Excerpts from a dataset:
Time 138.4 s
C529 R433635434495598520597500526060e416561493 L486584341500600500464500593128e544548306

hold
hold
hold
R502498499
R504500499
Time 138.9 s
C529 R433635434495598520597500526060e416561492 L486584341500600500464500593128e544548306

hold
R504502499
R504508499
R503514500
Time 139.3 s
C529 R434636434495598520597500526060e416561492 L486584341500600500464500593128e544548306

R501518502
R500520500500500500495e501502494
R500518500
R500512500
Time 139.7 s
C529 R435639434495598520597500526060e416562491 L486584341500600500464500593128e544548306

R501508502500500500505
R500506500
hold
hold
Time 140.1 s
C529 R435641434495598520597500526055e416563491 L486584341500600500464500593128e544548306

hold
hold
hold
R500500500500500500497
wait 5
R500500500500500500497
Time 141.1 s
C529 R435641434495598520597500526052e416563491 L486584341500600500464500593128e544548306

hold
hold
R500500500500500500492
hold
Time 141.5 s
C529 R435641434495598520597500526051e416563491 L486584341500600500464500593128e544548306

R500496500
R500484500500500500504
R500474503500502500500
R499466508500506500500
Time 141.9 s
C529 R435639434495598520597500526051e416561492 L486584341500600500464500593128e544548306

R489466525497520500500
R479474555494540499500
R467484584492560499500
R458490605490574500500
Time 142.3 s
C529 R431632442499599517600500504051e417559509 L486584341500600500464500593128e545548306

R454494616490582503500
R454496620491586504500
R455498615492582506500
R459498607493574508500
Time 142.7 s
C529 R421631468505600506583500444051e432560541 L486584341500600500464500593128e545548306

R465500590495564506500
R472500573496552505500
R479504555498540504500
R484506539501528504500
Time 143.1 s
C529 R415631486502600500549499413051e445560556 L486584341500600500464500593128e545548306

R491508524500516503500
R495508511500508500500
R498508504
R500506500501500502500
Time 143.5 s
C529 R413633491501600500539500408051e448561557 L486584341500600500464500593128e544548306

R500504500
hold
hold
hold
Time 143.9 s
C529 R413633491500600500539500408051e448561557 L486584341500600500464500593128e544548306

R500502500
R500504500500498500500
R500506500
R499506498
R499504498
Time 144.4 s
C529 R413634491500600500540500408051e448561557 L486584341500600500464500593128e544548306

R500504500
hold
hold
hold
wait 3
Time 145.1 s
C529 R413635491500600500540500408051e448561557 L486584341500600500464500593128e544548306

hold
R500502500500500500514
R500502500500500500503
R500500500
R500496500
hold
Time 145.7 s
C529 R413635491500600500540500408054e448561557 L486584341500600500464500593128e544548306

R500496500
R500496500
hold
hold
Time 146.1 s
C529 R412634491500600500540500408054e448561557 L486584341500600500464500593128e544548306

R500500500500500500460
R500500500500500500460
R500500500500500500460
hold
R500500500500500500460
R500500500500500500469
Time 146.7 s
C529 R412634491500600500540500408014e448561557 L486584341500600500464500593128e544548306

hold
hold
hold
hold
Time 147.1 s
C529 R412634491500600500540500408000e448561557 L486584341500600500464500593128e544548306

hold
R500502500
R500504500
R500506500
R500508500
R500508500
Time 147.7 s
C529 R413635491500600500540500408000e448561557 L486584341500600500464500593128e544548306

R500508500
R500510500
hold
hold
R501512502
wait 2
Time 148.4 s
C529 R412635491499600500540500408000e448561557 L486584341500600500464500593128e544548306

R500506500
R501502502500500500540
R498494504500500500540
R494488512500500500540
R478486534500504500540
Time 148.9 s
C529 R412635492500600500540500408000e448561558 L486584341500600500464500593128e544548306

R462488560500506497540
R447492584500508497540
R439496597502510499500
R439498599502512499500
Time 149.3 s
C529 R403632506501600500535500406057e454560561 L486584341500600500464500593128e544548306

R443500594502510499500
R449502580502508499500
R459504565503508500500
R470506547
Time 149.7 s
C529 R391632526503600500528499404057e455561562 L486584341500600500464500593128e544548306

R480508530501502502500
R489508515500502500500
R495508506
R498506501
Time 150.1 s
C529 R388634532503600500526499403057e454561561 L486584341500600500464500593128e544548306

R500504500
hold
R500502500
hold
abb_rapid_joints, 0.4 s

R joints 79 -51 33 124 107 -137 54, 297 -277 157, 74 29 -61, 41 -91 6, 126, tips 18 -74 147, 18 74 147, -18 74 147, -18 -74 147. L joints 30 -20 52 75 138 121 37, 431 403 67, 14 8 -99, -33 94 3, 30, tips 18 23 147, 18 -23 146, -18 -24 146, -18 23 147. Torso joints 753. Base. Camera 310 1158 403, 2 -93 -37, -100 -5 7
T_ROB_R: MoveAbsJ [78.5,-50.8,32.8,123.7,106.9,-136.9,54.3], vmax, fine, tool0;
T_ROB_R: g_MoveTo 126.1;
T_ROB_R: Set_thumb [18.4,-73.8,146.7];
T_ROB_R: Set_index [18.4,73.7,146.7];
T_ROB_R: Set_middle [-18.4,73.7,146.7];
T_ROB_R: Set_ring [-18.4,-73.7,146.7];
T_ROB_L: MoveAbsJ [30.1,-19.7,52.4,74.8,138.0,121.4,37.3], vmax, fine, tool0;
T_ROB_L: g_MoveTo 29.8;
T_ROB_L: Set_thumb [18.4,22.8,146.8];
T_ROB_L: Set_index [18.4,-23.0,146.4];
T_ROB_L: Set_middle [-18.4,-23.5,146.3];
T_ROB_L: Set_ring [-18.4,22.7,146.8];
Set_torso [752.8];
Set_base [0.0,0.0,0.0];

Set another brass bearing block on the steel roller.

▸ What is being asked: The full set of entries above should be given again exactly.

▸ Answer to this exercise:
Time 138.4 s
C529 R433635434495598520597500526060e416561493 L486584341500600500464500593128e544548306

hold
hold
hold
R502498499
R504500499
Time 138.9 s
C529 R433635434495598520597500526060e416561492 L486584341500600500464500593128e544548306

hold
R504502499
R504508499
R503514500
Time 139.3 s
C529 R434636434495598520597500526060e416561492 L486584341500600500464500593128e544548306

R501518502
R500520500500500500495e501502494
R500518500
R500512500
Time 139.7 s
C529 R435639434495598520597500526060e416562491 L486584341500600500464500593128e544548306

R501508502500500500505
R500506500
hold
hold
Time 140.1 s
C529 R435641434495598520597500526055e416563491 L486584341500600500464500593128e544548306

hold
hold
hold
R500500500500500500497
wait 5
R500500500500500500497
Time 141.1 s
C529 R435641434495598520597500526052e416563491 L486584341500600500464500593128e544548306

hold
hold
R500500500500500500492
hold
Time 141.5 s
C529 R435641434495598520597500526051e416563491 L486584341500600500464500593128e544548306

R500496500
R500484500500500500504
R500474503500502500500
R499466508500506500500
Time 141.9 s
C529 R435639434495598520597500526051e416561492 L486584341500600500464500593128e544548306

R489466525497520500500
R479474555494540499500
R467484584492560499500
R458490605490574500500
Time 142.3 s
C529 R431632442499599517600500504051e417559509 L486584341500600500464500593128e545548306

R454494616490582503500
R454496620491586504500
R455498615492582506500
R459498607493574508500
Time 142.7 s
C529 R421631468505600506583500444051e432560541 L486584341500600500464500593128e545548306

R465500590495564506500
R472500573496552505500
R479504555498540504500
R484506539501528504500
Time 143.1 s
C529 R415631486502600500549499413051e445560556 L486584341500600500464500593128e545548306

R491508524500516503500
R495508511500508500500
R498508504
R500506500501500502500
Time 143.5 s
C529 R413633491501600500539500408051e448561557 L486584341500600500464500593128e544548306

R500504500
hold
hold
hold
Time 143.9 s
C529 R413633491500600500539500408051e448561557 L486584341500600500464500593128e544548306

R500502500
R500504500500498500500
R500506500
R499506498
R499504498
Time 144.4 s
C529 R413634491500600500540500408051e448561557 L486584341500600500464500593128e544548306

R500504500
hold
hold
hold
wait 3
Time 145.1 s
C529 R413635491500600500540500408051e448561557 L486584341500600500464500593128e544548306

hold
R500502500500500500514
R500502500500500500503
R500500500
R500496500
hold
Time 145.7 s
C529 R413635491500600500540500408054e448561557 L486584341500600500464500593128e544548306

R500496500
R500496500
hold
hold
Time 146.1 s
C529 R412634491500600500540500408054e448561557 L486584341500600500464500593128e544548306

R500500500500500500460
R500500500500500500460
R500500500500500500460
hold
R500500500500500500460
R500500500500500500469
Time 146.7 s
C529 R412634491500600500540500408014e448561557 L486584341500600500464500593128e544548306

hold
hold
hold
hold
Time 147.1 s
C529 R412634491500600500540500408000e448561557 L486584341500600500464500593128e544548306

hold
R500502500
R500504500
R500506500
R500508500
R500508500
Time 147.7 s
C529 R413635491500600500540500408000e448561557 L486584341500600500464500593128e544548306

R500508500
R500510500
hold
hold
R501512502
wait 2
Time 148.4 s
C529 R412635491499600500540500408000e448561557 L486584341500600500464500593128e544548306

R500506500
R501502502500500500540
R498494504500500500540
R494488512500500500540
R478486534500504500540
Time 148.9 s
C529 R412635492500600500540500408000e448561558 L486584341500600500464500593128e544548306

R462488560500506497540
R447492584500508497540
R439496597502510499500
R439498599502512499500
Time 149.3 s
C529 R403632506501600500535500406057e454560561 L486584341500600500464500593128e544548306

R443500594502510499500
R449502580502508499500
R459504565503508500500
R470506547
Time 149.7 s
C529 R391632526503600500528499404057e455561562 L486584341500600500464500593128e544548306

R480508530501502502500
R489508515500502500500
R495508506
R498506501
Time 150.1 s
C529 R388634532503600500526499403057e454561561 L486584341500600500464500593128e544548306

R500504500
hold
R500502500
hold
abb_rapid_joints, 0.4 s

R joints 79 -51 33 124 107 -137 54, 297 -277 157, 74 29 -61, 41 -91 6, 126, tips 18 -74 147, 18 74 147, -18 74 147, -18 -74 147. L joints 30 -20 52 75 138 121 37, 431 403 67, 14 8 -99, -33 94 3, 30, tips 18 23 147, 18 -23 146, -18 -24 146, -18 23 147. Torso joints 753. Base. Camera 310 1158 403, 2 -93 -37, -100 -5 7
T_ROB_R: MoveAbsJ [78.5,-50.8,32.8,123.7,106.9,-136.9,54.3], vmax, fine, tool0;
T_ROB_R: g_MoveTo 126.1;
T_ROB_R: Set_thumb [18.4,-73.8,146.7];
T_ROB_R: Set_index [18.4,73.7,146.7];
T_ROB_R: Set_middle [-18.4,73.7,146.7];
T_ROB_R: Set_ring [-18.4,-73.7,146.7];
T_ROB_L: MoveAbsJ [30.1,-19.7,52.4,74.8,138.0,121.4,37.3], vmax, fine, tool0;
T_ROB_L: g_MoveTo 29.8;
T_ROB_L: Set_thumb [18.4,22.8,146.8];
T_ROB_L: Set_index [18.4,-23.0,146.4];
T_ROB_L: Set_middle [-18.4,-23.5,146.3];
T_ROB_L: Set_ring [-18.4,22.7,146.8];
Set_torso [752.8];
Set_base [0.0,0.0,0.0];

Set another brass bearing block on the steel roller.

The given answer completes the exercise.